Sally Franson's "A Lady's Guide to Selling Out"

I read a fun book over the holidays. A Lady’s Guide to Selling Out by Sally Franson. A friend told me about the book, which she had read after seeing Franson on the Swedish reality show, “Allt för Sverige” (The Great Swedish Adventure; season 10), a show that features Americans of Swedish descent who go to Sweden to learn about their family histories and that I have yet to watch. But back to the book. Casey, the protagonist, is an advertising executive working on a campaign to link literary authors with products their words will help sell. The strategy is genius until it’s not. Then Casey has to find her way out and save herself in the process. 

Franson’s writing was an intriguing blend of chick-lit plotting punctuated with deep literary reflection, something I didn’t expect in a book with the cover that it had. 

For example, while attending a reading in a bookstore, Casey, thinks about what it takes to mend when you’re broken. Because she is broken, because she is mending.

“But for a second there, in the bookstore, when time spanned vertically instead of horizontally, and love was at the center of the line, I forgot all about that.

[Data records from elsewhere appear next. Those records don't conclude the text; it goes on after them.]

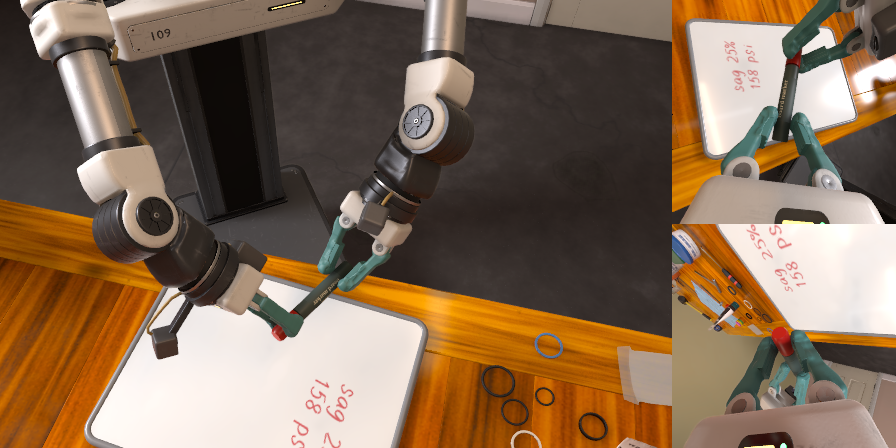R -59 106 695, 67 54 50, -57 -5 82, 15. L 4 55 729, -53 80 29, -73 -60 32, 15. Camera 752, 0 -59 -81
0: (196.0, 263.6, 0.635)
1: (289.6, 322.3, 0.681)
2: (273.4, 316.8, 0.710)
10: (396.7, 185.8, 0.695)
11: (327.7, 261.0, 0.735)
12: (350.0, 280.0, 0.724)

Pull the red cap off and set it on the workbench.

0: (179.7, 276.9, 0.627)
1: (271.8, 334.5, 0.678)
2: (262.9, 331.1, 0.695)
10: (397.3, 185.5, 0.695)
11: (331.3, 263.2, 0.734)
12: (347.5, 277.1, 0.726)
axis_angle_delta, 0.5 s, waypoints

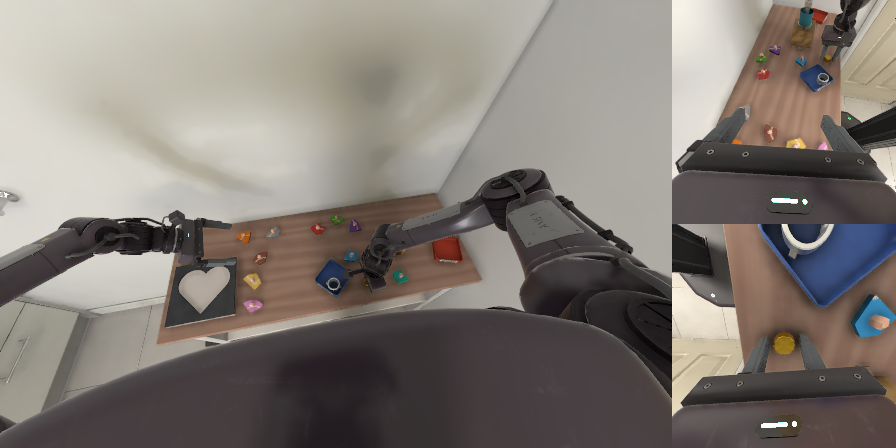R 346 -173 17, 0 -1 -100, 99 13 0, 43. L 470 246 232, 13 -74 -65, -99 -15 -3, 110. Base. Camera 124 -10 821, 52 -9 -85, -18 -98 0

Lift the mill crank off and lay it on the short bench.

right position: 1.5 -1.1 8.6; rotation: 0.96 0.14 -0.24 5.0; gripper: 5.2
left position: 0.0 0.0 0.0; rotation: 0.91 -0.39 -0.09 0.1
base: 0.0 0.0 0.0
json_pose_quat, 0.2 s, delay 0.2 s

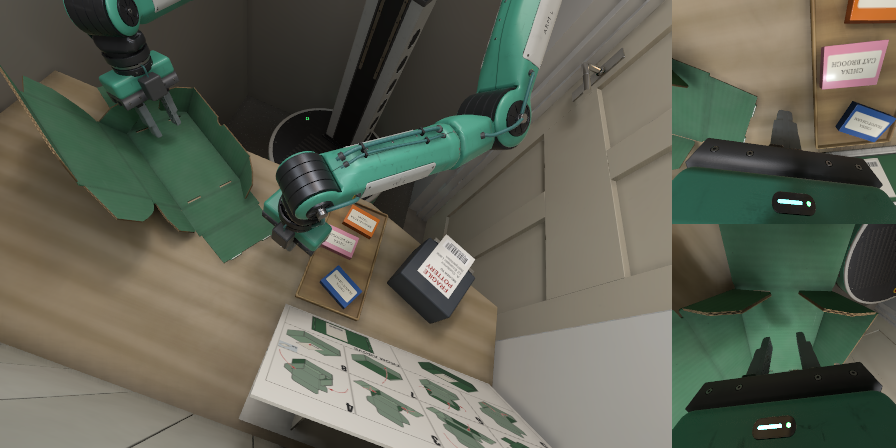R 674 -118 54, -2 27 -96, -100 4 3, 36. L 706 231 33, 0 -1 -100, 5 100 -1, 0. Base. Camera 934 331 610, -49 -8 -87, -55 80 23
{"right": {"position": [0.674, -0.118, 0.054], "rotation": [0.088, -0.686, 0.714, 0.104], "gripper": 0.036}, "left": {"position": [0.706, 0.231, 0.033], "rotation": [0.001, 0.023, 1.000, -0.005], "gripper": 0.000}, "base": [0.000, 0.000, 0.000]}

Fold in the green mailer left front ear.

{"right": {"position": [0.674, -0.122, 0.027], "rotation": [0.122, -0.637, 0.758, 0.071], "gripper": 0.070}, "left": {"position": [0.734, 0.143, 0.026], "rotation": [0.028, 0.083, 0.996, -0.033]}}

It’s so simple, I know, but perhaps all it takes to mend, in the end, is people who love you. Who find you when you are lost, who come out with a flashlight when you’ve gone too far into the woods. They call out your name, you hear it, you are reminded of yourself. They remind you. They remember you. They re-member you.

And so you return the call. You put yourself back together again. Because, my God, you love them too.”